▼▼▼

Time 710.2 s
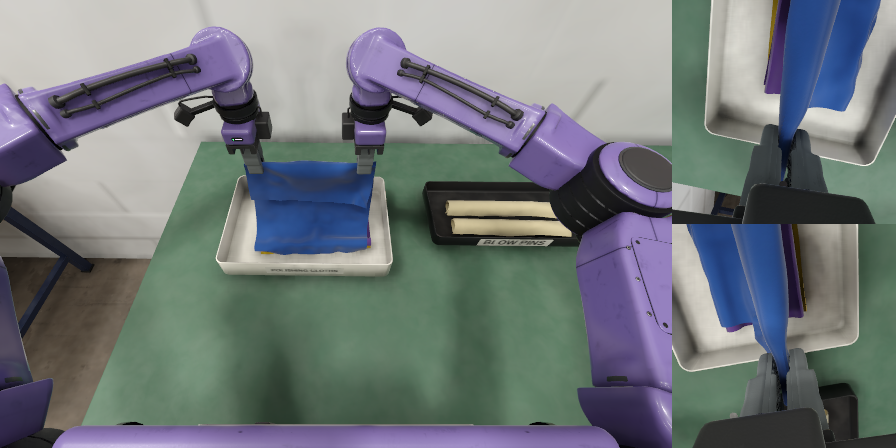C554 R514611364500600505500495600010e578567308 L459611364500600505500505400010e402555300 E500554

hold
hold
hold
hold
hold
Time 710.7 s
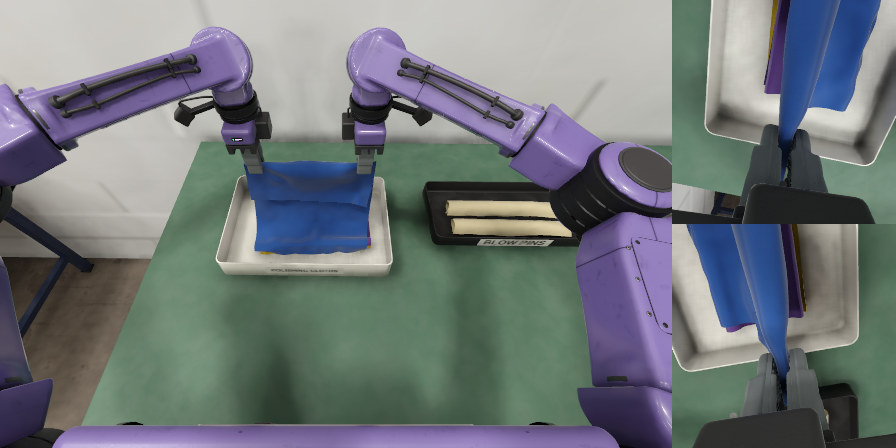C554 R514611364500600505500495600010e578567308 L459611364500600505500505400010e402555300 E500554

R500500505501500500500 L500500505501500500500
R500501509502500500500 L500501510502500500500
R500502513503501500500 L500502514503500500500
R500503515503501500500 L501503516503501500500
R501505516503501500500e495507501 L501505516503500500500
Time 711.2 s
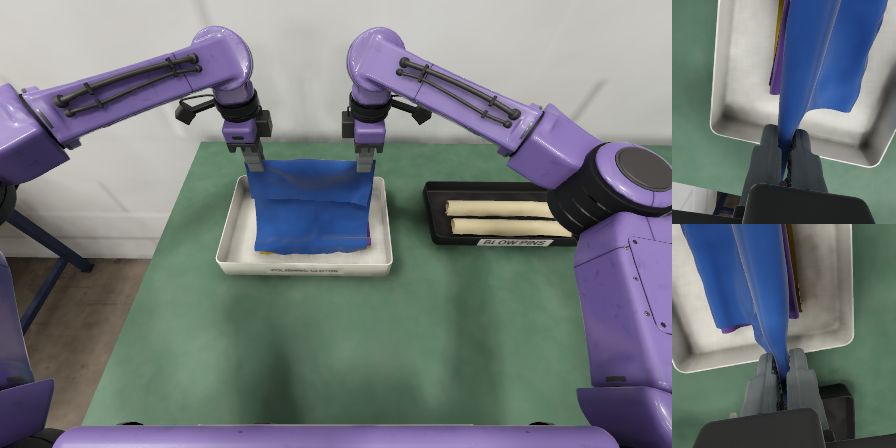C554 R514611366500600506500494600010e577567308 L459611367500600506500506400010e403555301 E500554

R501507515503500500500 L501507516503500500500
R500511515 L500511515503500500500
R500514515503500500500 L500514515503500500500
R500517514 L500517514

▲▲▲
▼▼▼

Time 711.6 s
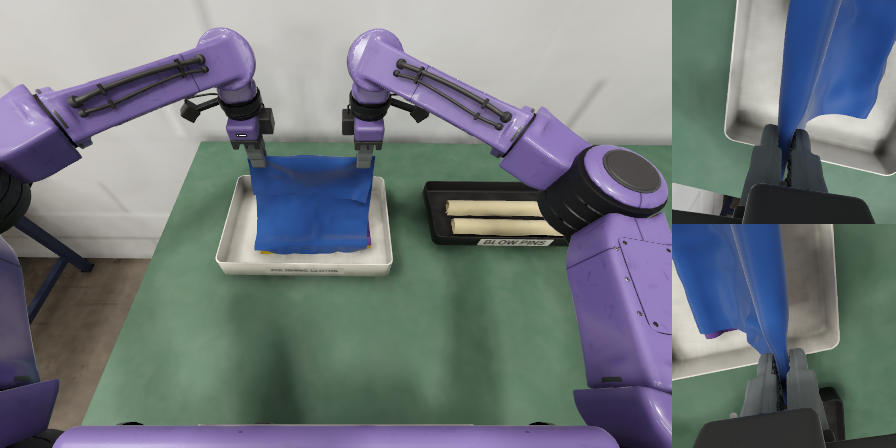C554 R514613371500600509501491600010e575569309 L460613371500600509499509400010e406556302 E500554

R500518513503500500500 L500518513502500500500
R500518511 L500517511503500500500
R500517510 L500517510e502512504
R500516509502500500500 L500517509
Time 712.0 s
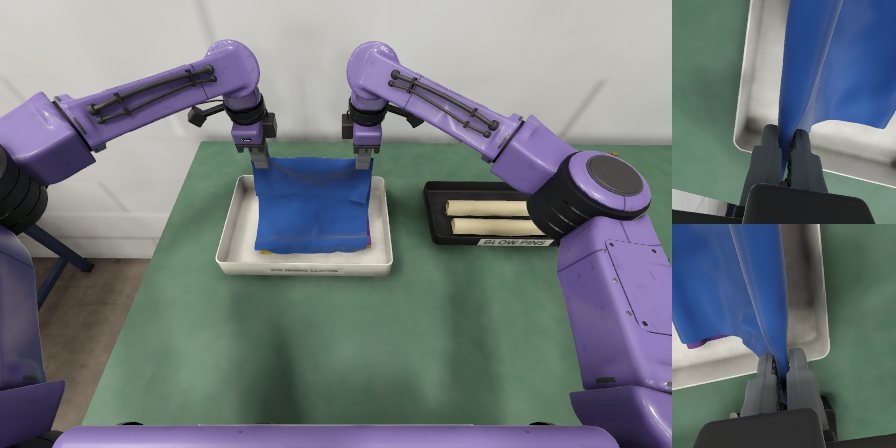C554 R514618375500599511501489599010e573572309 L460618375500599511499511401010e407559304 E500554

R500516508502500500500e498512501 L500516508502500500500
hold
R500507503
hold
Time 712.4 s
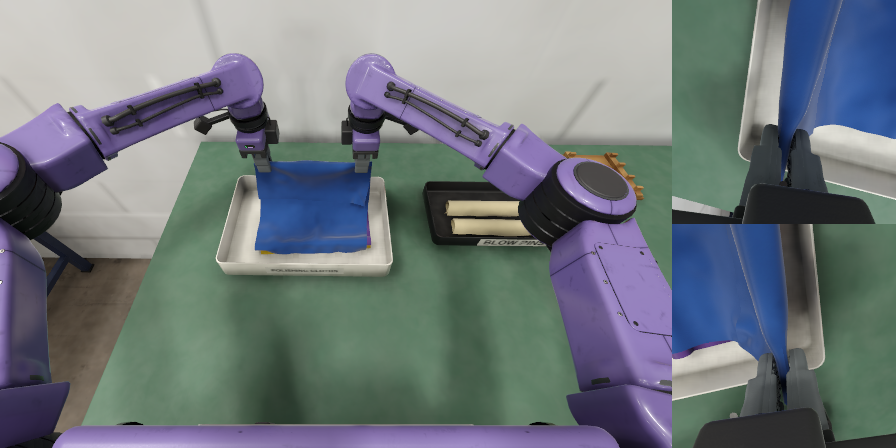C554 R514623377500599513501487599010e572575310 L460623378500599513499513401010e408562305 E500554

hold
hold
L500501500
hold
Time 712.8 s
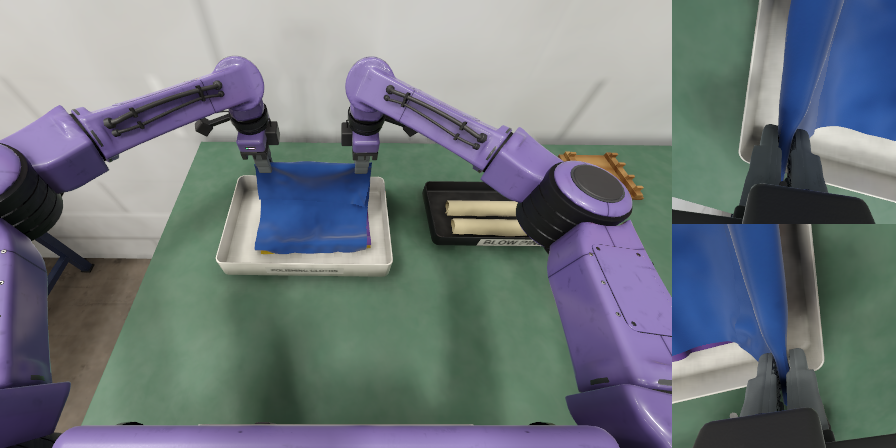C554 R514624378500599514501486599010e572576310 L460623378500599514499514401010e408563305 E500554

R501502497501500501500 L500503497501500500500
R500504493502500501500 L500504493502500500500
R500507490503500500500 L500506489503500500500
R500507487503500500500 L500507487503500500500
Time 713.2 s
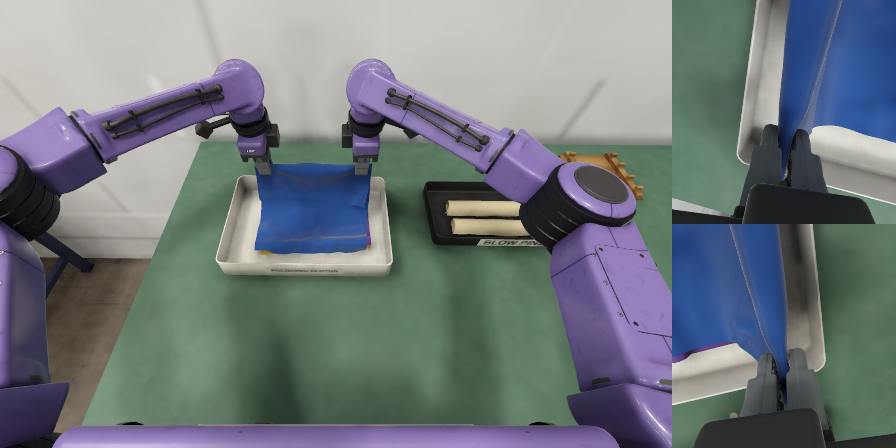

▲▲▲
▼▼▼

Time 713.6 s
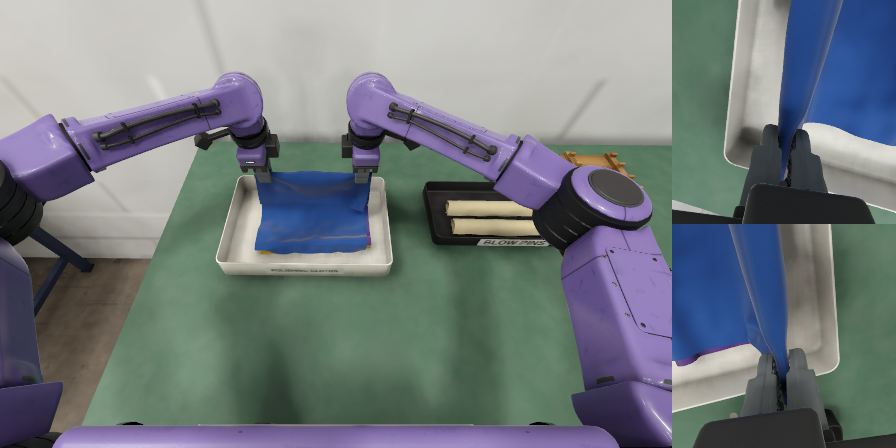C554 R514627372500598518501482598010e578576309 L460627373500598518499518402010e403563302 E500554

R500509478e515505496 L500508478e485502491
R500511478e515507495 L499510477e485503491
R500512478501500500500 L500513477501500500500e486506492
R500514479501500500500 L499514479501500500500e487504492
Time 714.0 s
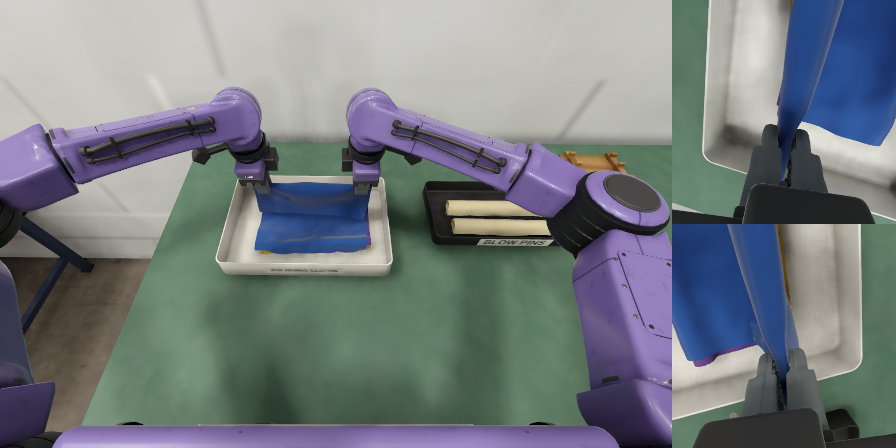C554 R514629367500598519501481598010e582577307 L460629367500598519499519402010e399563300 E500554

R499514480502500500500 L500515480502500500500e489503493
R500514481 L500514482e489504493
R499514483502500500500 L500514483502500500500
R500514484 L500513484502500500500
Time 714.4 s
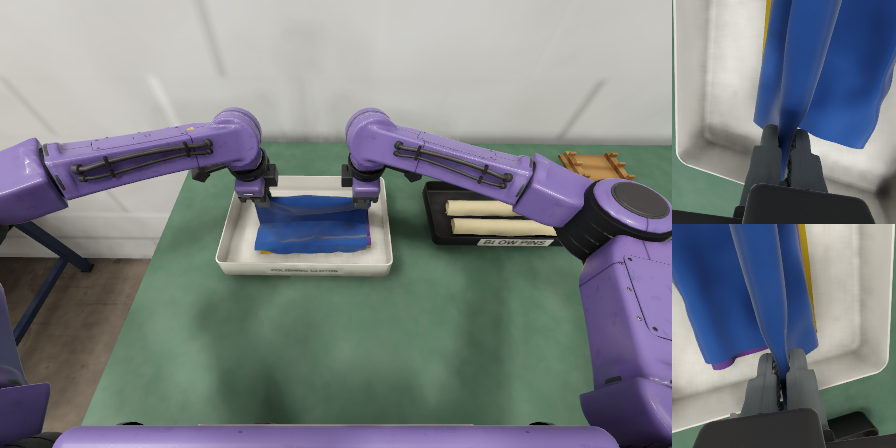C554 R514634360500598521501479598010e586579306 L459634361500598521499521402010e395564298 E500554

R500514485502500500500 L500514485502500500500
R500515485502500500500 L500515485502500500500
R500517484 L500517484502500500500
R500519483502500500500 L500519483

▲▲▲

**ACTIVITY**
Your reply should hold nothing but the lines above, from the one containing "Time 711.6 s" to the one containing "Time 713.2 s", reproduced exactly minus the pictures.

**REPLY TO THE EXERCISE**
Time 711.6 s
C554 R514613371500600509501491600010e575569309 L460613371500600509499509400010e406556302 E500554

R500518513503500500500 L500518513502500500500
R500518511 L500517511503500500500
R500517510 L500517510e502512504
R500516509502500500500 L500517509
Time 712.0 s
C554 R514618375500599511501489599010e573572309 L460618375500599511499511401010e407559304 E500554

R500516508502500500500e498512501 L500516508502500500500
hold
R500507503
hold
Time 712.4 s
C554 R514623377500599513501487599010e572575310 L460623378500599513499513401010e408562305 E500554

hold
hold
L500501500
hold
Time 712.8 s
C554 R514624378500599514501486599010e572576310 L460623378500599514499514401010e408563305 E500554

R501502497501500501500 L500503497501500500500
R500504493502500501500 L500504493502500500500
R500507490503500500500 L500506489503500500500
R500507487503500500500 L500507487503500500500
Time 713.2 s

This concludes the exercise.